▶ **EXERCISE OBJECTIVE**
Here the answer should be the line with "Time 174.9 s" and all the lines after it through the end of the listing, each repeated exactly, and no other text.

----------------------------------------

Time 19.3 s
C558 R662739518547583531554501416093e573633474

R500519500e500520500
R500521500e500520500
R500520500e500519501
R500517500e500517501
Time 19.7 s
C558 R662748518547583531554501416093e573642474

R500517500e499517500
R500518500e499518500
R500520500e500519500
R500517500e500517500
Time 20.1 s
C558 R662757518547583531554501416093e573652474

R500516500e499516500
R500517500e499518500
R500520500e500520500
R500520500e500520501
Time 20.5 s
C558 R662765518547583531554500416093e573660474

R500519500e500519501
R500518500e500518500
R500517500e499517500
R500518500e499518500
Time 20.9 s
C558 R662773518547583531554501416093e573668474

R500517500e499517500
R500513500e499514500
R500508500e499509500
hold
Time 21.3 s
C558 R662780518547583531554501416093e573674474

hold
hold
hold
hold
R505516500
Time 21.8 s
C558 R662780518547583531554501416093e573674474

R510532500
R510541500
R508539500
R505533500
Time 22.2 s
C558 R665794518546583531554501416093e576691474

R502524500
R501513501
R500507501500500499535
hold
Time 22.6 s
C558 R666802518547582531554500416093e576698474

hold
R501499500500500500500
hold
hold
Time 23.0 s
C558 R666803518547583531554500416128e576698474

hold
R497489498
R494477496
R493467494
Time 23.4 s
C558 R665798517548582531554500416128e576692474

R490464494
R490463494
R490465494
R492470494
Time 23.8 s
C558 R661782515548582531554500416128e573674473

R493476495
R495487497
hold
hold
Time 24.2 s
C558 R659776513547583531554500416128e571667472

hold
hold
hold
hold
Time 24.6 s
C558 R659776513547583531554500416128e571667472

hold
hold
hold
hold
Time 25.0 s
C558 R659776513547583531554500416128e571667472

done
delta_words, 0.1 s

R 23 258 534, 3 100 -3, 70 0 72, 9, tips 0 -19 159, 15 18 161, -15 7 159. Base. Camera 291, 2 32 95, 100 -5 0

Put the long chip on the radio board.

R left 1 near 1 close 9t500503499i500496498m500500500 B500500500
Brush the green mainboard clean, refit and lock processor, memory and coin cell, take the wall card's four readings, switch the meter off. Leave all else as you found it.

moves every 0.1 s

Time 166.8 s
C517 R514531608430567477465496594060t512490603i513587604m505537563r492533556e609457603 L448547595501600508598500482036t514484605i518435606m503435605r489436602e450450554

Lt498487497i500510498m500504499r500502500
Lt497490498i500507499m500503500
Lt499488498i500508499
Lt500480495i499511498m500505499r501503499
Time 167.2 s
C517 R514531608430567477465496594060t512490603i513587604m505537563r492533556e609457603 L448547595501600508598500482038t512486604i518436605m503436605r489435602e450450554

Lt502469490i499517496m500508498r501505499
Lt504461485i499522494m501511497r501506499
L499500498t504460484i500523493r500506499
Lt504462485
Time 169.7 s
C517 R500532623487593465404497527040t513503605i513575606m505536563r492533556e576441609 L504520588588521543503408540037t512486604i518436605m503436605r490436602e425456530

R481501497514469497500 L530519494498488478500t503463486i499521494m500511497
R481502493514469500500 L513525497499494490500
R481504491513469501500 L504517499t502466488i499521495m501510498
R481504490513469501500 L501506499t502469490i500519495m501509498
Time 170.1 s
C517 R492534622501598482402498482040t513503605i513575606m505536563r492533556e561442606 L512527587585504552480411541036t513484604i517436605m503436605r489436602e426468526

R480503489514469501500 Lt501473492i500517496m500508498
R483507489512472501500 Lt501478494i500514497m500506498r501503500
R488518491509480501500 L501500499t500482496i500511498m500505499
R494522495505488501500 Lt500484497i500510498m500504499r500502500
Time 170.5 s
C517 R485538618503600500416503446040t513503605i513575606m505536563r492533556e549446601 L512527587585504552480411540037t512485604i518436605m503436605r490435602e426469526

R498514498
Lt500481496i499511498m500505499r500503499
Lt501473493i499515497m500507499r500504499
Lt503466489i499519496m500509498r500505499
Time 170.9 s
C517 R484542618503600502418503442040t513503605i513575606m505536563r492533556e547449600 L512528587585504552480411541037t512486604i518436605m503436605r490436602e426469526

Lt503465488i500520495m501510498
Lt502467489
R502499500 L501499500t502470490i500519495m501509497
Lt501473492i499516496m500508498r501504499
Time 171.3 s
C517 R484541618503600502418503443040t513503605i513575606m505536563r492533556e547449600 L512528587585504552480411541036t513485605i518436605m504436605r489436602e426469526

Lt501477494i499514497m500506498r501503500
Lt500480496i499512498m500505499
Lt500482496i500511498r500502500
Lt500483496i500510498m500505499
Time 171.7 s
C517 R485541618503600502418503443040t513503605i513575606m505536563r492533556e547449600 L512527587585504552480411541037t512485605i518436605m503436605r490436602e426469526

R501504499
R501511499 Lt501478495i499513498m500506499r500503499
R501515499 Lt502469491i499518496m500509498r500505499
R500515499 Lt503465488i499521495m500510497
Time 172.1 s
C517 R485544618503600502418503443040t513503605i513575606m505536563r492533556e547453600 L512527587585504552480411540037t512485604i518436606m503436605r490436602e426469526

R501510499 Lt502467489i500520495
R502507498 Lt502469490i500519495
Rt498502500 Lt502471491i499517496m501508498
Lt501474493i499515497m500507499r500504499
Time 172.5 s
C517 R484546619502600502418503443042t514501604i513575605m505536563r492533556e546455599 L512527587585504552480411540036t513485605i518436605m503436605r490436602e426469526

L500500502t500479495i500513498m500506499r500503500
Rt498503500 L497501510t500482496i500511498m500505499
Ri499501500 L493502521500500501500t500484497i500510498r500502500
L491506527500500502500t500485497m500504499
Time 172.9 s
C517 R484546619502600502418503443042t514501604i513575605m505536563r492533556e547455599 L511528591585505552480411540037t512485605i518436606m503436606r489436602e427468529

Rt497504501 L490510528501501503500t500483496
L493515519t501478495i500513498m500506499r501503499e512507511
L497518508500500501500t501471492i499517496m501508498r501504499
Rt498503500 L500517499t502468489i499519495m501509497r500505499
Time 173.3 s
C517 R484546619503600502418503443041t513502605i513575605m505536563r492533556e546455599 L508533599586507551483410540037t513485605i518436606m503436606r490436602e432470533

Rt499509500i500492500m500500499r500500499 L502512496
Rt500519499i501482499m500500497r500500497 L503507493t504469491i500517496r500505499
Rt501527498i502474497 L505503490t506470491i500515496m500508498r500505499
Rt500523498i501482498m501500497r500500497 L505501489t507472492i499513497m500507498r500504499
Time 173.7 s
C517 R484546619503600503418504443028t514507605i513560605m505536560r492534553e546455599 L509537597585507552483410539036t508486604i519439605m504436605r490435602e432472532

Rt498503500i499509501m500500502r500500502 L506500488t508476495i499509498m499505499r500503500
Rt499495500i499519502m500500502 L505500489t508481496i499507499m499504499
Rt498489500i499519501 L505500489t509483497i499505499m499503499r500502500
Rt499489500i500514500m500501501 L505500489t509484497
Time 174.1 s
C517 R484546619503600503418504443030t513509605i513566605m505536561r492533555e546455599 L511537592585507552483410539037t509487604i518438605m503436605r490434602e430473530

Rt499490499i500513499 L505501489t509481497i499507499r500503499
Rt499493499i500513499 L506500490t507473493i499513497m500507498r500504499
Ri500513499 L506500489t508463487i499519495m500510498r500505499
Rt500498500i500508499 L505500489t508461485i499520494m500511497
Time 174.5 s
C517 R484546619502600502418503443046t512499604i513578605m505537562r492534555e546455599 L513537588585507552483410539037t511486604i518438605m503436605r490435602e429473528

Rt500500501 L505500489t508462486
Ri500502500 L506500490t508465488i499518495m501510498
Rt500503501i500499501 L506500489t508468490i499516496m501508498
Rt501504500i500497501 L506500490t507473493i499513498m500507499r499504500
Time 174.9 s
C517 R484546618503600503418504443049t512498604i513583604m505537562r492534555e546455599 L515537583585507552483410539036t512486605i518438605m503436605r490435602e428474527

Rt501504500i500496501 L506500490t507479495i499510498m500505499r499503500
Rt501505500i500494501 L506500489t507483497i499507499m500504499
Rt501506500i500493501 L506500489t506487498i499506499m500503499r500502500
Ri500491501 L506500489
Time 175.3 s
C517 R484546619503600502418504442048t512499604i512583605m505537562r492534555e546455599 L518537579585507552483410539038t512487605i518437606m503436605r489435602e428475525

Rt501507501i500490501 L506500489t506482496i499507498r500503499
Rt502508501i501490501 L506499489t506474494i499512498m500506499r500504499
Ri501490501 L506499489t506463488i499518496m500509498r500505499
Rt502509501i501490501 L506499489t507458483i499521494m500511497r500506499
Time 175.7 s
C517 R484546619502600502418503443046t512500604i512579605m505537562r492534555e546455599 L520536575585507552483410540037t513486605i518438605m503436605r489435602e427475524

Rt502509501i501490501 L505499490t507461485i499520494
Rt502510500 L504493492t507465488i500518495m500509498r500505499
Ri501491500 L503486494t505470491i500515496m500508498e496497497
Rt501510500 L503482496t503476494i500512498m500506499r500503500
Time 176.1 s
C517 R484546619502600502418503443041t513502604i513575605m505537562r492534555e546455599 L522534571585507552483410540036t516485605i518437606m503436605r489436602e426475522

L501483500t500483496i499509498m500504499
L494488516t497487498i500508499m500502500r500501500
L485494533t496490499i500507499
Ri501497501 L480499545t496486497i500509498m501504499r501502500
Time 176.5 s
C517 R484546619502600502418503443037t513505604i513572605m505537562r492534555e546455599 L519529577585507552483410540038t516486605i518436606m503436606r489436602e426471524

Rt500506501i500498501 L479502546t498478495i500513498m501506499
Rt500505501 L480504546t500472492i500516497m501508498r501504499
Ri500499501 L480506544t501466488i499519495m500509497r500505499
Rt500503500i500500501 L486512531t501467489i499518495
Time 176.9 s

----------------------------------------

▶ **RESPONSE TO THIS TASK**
Time 174.9 s
C517 R484546618503600503418504443049t512498604i513583604m505537562r492534555e546455599 L515537583585507552483410539036t512486605i518438605m503436605r490435602e428474527

Rt501504500i500496501 L506500490t507479495i499510498m500505499r499503500
Rt501505500i500494501 L506500489t507483497i499507499m500504499
Rt501506500i500493501 L506500489t506487498i499506499m500503499r500502500
Ri500491501 L506500489
Time 175.3 s
C517 R484546619503600502418504442048t512499604i512583605m505537562r492534555e546455599 L518537579585507552483410539038t512487605i518437606m503436605r489435602e428475525

Rt501507501i500490501 L506500489t506482496i499507498r500503499
Rt502508501i501490501 L506499489t506474494i499512498m500506499r500504499
Ri501490501 L506499489t506463488i499518496m500509498r500505499
Rt502509501i501490501 L506499489t507458483i499521494m500511497r500506499
Time 175.7 s
C517 R484546619502600502418503443046t512500604i512579605m505537562r492534555e546455599 L520536575585507552483410540037t513486605i518438605m503436605r489435602e427475524

Rt502509501i501490501 L505499490t507461485i499520494
Rt502510500 L504493492t507465488i500518495m500509498r500505499
Ri501491500 L503486494t505470491i500515496m500508498e496497497
Rt501510500 L503482496t503476494i500512498m500506499r500503500
Time 176.1 s
C517 R484546619502600502418503443041t513502604i513575605m505537562r492534555e546455599 L522534571585507552483410540036t516485605i518437606m503436605r489436602e426475522

L501483500t500483496i499509498m500504499
L494488516t497487498i500508499m500502500r500501500
L485494533t496490499i500507499
Ri501497501 L480499545t496486497i500509498m501504499r501502500
Time 176.5 s
C517 R484546619502600502418503443037t513505604i513572605m505537562r492534555e546455599 L519529577585507552483410540038t516486605i518436606m503436606r489436602e426471524

Rt500506501i500498501 L479502546t498478495i500513498m501506499
Rt500505501 L480504546t500472492i500516497m501508498r501504499
Ri500499501 L480506544t501466488i499519495m500509497r500505499
Rt500503500i500500501 L486512531t501467489i499518495
Time 176.9 s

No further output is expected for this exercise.